While visiting Seoul, South Korea, on April 2, Macron dismissed the remarks as “neither elegant nor up to standard.”
“There is too much talk, and it’s all over the place. We all need stability, calm, a return to peace — this isn’t a show!” Macron told reporters.
A Royal Intervention
Charles arrived in Washington in late April for a four-day state visit tied to the 250th anniversary of U.S. independence. Before the dinner, he delivered a historic address to a joint session of Congress — only the second time a British royal has done so — that proved unexpectedly political. Without naming Iran or Trump directly, the king called for “unyielding resolve” in support of Ukraine, championed NATO unity, invoked Magna Carta as the foundation of checks on executive power, and warned his audience to “ignore the clarion calls to become ever more inward-looking.” The speech drew a bipartisan standing ovation, including from Vice President JD Vance, one of the most prominent skeptics of continued U.S. aid to Kyiv.

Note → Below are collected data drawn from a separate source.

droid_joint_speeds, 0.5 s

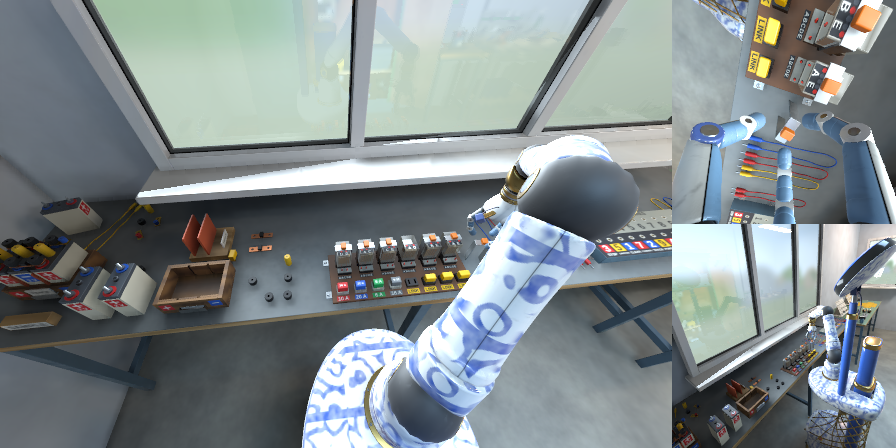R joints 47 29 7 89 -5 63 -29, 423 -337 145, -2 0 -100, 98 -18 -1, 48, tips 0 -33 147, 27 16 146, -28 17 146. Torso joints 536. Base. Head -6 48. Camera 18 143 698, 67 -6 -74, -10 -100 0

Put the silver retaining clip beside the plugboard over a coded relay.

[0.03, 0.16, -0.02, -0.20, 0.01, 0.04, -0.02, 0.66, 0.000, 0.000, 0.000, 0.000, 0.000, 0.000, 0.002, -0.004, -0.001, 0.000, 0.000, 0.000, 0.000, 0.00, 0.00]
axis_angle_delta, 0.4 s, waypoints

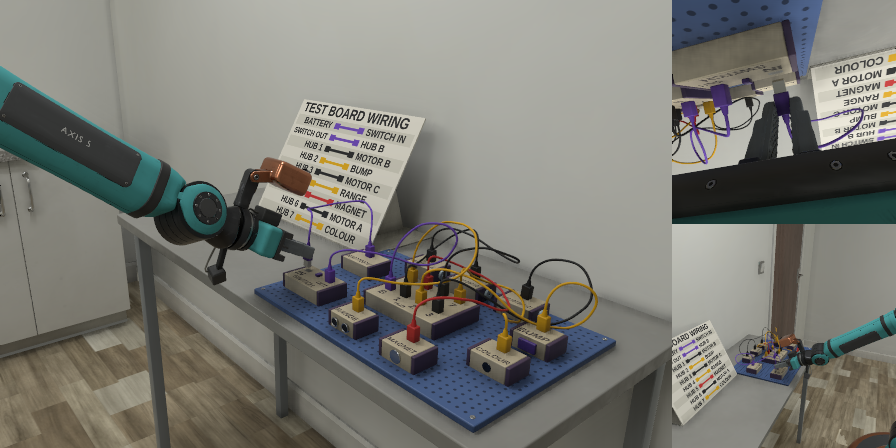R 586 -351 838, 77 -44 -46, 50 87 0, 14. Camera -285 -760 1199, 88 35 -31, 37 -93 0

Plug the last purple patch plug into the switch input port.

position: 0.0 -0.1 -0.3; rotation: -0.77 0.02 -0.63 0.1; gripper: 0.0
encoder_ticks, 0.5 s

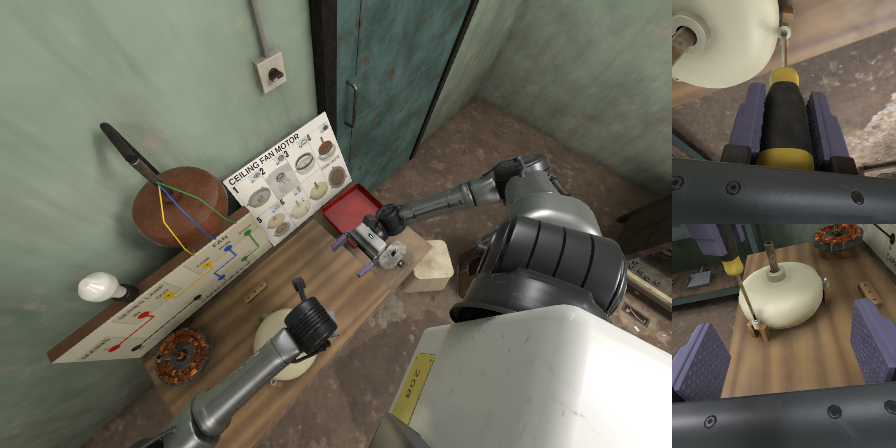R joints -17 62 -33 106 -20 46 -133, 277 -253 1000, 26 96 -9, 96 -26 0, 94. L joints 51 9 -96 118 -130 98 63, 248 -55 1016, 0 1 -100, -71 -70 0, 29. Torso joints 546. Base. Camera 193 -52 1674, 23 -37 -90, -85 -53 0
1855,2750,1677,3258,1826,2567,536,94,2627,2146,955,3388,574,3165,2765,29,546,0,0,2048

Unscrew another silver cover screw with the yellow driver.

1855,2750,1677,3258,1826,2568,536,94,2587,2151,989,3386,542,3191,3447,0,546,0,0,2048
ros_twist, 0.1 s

The quip at the state dinner handed Macron an irresistible opening, transforming the evening into a three-way diplomatic spectacle.
Yaël Braun-Pivet, president of France’s National Assembly, condemned Trump’s earlier remarks about Macron’s marriage. “We are currently discussing the future of the world. Right now in Iran, this is having consequences for the lives of millions of people. People are dying on the battlefield, and we have a president who is laughing, who is mocking others,” she told French radio station France Info.

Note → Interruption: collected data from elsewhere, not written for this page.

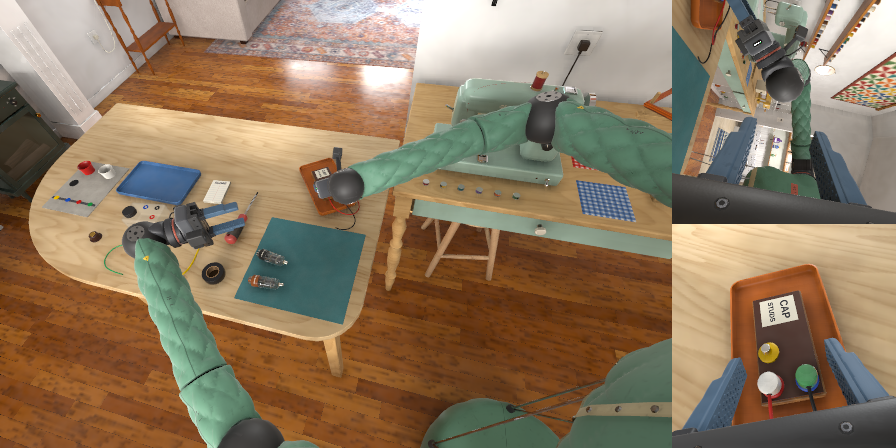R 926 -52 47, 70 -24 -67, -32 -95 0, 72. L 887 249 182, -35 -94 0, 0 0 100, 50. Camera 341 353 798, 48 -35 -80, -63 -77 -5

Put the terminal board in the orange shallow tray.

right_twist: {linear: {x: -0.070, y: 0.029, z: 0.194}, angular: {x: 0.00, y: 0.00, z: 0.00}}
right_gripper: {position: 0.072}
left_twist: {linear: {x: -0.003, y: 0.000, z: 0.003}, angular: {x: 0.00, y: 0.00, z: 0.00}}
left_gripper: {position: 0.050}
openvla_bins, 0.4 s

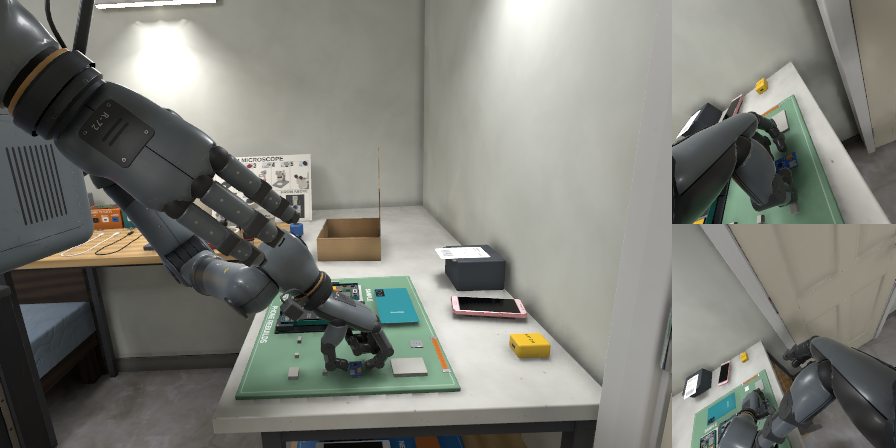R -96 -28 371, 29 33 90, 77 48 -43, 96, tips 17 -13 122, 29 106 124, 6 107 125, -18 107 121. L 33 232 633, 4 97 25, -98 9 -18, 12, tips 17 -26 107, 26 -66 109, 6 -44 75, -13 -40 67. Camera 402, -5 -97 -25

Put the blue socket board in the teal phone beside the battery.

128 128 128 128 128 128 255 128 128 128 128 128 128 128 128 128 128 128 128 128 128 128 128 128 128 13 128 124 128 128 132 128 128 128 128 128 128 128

Even Manuel Bompard of the hard-left France Unbowed party broke ranks to defend Macron, calling Trump’s comments “absolutely unacceptable.”

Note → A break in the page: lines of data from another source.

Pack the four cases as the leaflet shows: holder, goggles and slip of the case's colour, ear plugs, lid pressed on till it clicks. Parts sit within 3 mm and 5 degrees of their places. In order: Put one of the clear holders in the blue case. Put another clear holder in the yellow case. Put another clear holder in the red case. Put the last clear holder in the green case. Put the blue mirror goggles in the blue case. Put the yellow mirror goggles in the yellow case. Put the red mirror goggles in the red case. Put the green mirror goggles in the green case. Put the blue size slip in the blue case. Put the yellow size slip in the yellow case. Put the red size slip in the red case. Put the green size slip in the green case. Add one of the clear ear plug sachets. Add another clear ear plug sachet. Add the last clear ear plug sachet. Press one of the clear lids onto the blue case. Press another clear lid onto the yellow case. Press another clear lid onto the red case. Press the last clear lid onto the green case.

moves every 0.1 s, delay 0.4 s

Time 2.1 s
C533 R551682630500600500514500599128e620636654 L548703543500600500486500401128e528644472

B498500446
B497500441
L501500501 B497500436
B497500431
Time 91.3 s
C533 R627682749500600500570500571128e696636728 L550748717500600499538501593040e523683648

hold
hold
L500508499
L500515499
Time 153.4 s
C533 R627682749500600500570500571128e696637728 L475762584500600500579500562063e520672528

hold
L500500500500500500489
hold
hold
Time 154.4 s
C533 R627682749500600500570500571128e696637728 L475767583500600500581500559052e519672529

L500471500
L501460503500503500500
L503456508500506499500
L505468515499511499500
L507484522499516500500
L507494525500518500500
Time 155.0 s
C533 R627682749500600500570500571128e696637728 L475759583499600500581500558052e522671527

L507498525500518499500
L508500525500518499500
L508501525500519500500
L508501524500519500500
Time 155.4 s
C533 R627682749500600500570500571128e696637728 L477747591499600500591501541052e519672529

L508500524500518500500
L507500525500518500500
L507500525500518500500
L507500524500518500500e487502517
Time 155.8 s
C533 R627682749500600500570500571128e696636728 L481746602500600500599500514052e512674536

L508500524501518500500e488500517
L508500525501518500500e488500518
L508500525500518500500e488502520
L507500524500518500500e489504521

Strategic Divides Behind the Insults
The personal insults obscure a deeper strategic divide. While European allies broadly supported U.S.-Israeli strikes on Iran’s nuclear infrastructure last year, the scale and ambiguity of the current campaign have eroded that backing. France has deployed jets and air defense systems to protect Arab allies in the Persian Gulf and stationed naval assets off the coast of Cyprus, an EU member state that has come under drone attack.
But Paris has refused to commit naval forces to reopen the Strait of Hormuz, joining Spain and Italy in barring U.S. aircraft from using its airbases for the bombing campaign. Trump, in turn, has lashed out at NATO allies, branding the alliance a “paper tiger.”
Macron’s Campaign for European Autonomy
The current spat is the culmination of months of friction. In a Jan. 8 speech to French ambassadors at the Élysée Palace, Macron accused Washington of “neocolonial aggressiveness” and warned that the United States “is gradually turning away from some of its allies and breaking free from the international rules that it was until recently promoting.”
That speech came five days after U.S. forces struck Caracas and captured Venezuelan President Nicolás Maduro on Jan. 3, and as the Trump administration continued to insist on a possible acquisition of Greenland. Macron has since used every available platform to push for European strategic autonomy, telling diplomats at Davos that Europe rejects “new colonialism and new imperialism” and that “we do prefer respect to bullies.”
For now, the spectacle of a French president trolling an American one during a British state visit has only deepened the sense that the postwar Western order is fraying in real time. Whether King Charles’s jokes were a subtle rebuke to Trump, a crafty piece of diplomatic theater, or simply royal wit, they accomplished something rare in modern diplomacy: they made everyone watching pick a side.